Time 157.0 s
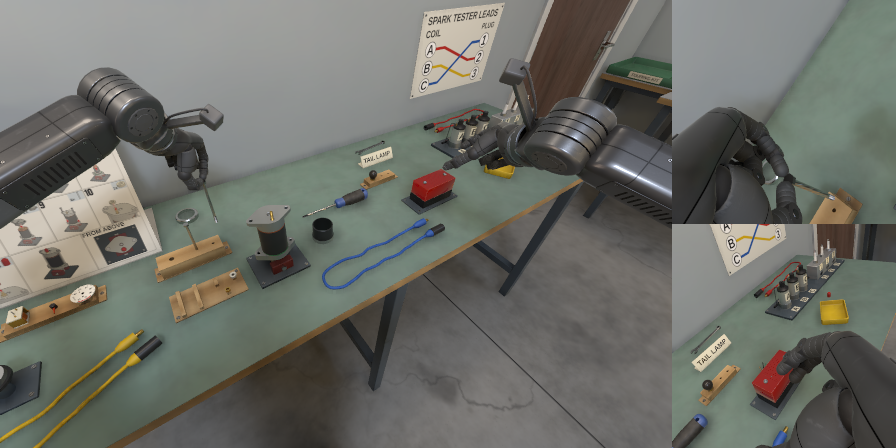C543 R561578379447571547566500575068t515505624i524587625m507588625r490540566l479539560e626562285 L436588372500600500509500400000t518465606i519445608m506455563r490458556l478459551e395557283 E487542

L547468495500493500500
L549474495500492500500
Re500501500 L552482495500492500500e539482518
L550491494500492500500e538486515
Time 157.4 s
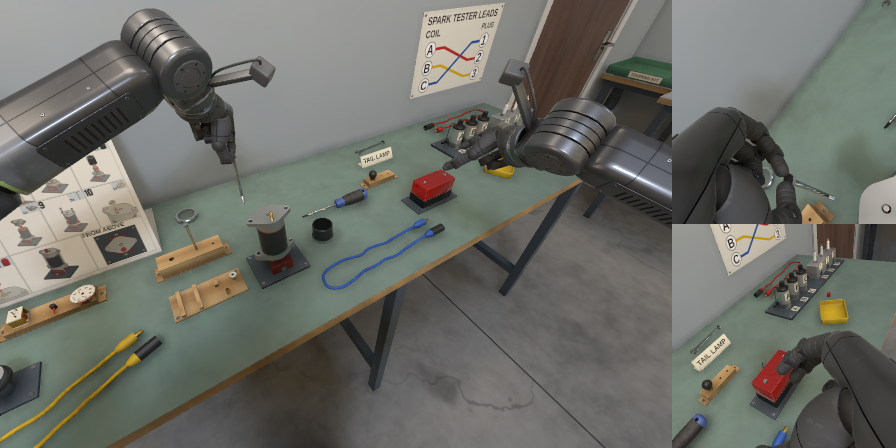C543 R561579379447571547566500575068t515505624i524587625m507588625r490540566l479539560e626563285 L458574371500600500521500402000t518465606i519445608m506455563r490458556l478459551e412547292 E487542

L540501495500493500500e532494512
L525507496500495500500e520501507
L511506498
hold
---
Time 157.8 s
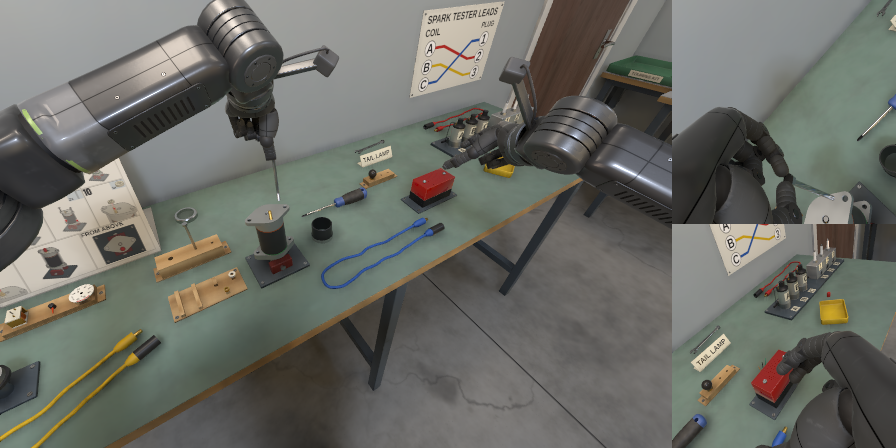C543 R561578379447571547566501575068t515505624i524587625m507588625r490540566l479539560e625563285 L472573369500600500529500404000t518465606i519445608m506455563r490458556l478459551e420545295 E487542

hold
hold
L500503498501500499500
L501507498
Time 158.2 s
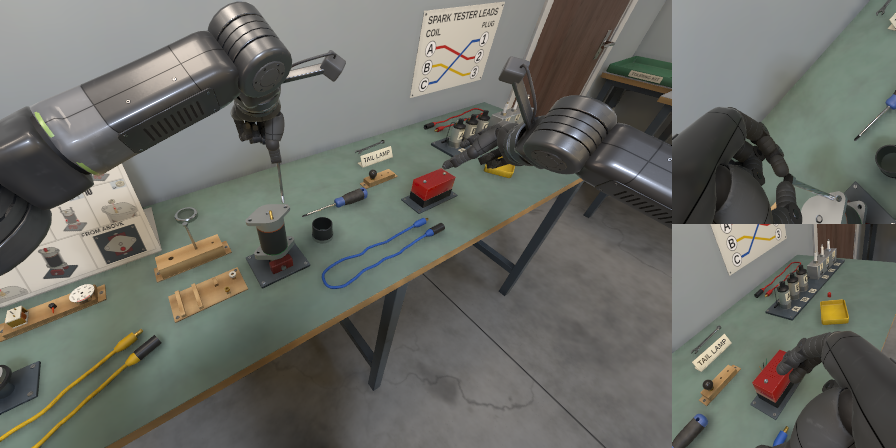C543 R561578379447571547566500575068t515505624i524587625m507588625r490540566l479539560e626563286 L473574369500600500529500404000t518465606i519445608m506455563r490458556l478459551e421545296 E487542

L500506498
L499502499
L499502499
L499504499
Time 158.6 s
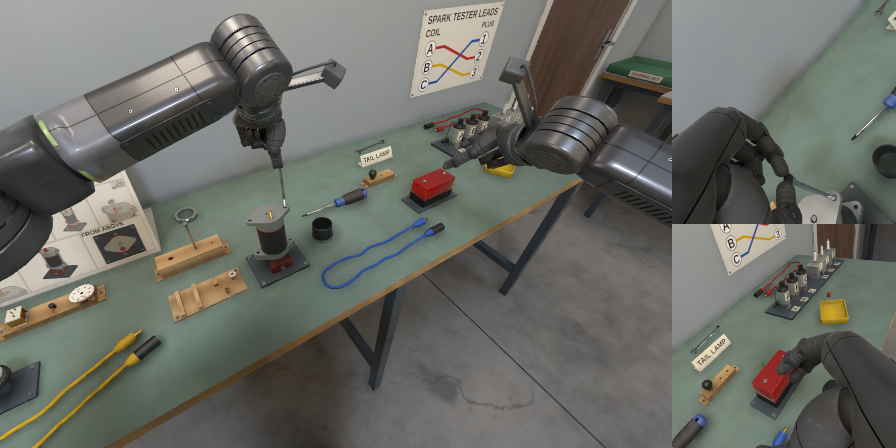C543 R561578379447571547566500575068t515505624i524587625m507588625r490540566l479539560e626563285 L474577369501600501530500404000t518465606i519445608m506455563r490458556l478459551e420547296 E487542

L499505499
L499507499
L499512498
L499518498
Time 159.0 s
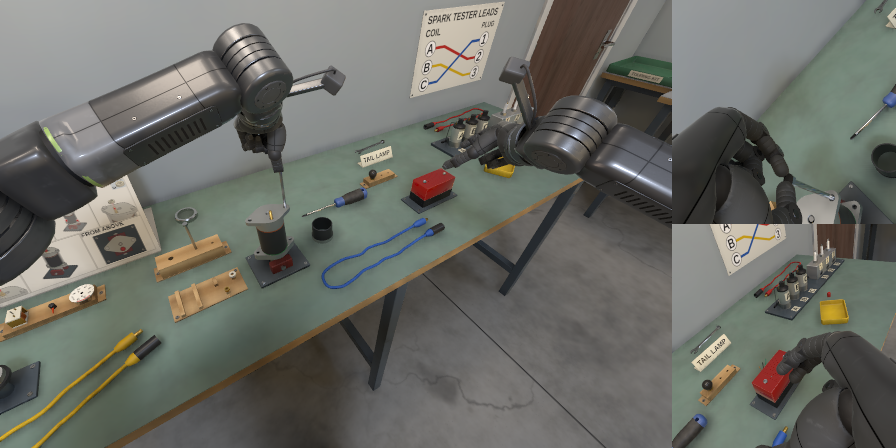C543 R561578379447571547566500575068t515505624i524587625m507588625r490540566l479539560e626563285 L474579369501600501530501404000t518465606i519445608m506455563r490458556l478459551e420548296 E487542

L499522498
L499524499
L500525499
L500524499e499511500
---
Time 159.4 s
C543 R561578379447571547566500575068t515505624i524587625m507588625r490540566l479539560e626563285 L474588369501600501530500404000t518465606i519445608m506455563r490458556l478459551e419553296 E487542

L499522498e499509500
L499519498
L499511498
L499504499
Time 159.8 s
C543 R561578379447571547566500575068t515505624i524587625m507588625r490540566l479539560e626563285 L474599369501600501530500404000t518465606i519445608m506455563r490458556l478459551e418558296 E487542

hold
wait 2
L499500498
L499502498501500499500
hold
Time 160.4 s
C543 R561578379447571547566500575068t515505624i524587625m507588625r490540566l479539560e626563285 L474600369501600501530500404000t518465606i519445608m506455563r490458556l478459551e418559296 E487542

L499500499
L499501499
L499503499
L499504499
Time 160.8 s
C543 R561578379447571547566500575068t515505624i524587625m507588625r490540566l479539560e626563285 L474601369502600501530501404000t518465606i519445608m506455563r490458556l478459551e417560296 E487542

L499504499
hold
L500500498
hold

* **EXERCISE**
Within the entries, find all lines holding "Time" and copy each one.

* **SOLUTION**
Time 157.0 s
Time 157.4 s
Time 157.8 s
Time 158.2 s
Time 158.6 s
Time 159.0 s
Time 159.4 s
Time 159.8 s
Time 160.4 s
Time 160.8 s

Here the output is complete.